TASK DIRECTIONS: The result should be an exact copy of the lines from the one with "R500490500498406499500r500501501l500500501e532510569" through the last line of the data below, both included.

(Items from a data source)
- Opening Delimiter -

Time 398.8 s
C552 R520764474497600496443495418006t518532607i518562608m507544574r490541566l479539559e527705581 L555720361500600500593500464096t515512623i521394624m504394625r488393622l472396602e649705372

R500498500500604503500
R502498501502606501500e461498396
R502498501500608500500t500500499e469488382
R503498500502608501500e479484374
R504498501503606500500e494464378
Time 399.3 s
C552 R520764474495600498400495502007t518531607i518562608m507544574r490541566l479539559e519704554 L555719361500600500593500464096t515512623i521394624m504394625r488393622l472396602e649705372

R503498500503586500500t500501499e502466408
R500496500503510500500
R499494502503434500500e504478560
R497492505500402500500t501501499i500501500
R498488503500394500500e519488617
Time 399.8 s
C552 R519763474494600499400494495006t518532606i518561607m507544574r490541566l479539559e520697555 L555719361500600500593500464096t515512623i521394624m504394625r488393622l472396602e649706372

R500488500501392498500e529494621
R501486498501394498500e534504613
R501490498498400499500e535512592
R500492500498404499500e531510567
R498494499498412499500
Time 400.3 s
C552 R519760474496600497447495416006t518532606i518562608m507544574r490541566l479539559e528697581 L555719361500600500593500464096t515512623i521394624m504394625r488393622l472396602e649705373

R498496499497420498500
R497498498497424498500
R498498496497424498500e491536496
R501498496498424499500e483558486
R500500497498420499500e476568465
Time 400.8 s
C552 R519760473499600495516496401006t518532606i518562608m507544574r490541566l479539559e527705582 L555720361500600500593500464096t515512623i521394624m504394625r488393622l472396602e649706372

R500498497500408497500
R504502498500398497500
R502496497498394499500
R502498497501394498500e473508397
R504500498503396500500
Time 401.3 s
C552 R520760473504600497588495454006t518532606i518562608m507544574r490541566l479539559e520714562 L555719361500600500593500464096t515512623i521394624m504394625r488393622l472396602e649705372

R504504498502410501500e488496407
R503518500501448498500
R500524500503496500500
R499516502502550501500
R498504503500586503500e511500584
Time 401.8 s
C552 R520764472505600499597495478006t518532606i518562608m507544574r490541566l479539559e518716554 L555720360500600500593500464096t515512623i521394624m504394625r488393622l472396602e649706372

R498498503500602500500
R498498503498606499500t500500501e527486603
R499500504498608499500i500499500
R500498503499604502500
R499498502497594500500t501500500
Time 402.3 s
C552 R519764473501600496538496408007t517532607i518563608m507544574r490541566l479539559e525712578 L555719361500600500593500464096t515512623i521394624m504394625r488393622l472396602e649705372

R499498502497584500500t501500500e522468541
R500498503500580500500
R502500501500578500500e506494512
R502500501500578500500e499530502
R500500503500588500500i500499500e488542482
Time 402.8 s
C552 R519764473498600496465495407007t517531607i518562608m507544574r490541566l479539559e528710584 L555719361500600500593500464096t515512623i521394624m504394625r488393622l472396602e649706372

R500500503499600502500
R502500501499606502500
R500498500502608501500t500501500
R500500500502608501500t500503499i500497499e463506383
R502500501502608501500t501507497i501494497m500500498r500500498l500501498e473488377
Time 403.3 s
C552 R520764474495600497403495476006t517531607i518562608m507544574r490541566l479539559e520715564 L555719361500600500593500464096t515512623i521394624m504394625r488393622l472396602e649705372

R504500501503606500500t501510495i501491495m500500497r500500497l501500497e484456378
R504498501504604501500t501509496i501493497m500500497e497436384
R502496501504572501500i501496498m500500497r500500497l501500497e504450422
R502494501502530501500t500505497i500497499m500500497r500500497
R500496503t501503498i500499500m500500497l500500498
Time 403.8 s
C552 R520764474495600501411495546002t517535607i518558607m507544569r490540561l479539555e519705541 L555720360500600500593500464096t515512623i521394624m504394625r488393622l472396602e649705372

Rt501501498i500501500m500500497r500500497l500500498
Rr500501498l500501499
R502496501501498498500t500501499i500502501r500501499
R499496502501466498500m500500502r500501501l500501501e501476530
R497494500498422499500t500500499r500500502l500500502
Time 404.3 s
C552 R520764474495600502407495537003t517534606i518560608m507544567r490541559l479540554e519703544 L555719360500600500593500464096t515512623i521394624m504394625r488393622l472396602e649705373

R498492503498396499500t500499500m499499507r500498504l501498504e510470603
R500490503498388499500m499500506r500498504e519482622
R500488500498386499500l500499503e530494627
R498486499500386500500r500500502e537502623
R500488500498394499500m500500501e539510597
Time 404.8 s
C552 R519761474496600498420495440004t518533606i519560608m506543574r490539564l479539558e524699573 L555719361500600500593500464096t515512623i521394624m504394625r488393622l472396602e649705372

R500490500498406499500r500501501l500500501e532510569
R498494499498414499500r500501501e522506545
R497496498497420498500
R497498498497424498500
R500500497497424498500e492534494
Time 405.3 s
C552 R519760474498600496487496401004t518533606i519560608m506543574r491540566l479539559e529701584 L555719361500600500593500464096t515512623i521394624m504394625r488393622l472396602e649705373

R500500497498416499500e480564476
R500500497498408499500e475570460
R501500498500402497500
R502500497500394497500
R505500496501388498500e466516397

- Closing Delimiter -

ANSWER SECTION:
R500490500498406499500r500501501l500500501e532510569
R498494499498414499500r500501501e522506545
R497496498497420498500
R497498498497424498500
R500500497497424498500e492534494
Time 405.3 s
C552 R519760474498600496487496401004t518533606i519560608m506543574r491540566l479539559e529701584 L555719361500600500593500464096t515512623i521394624m504394625r488393622l472396602e649705373

R500500497498416499500e480564476
R500500497498408499500e475570460
R501500498500402497500
R502500497500394497500
R505500496501388498500e466516397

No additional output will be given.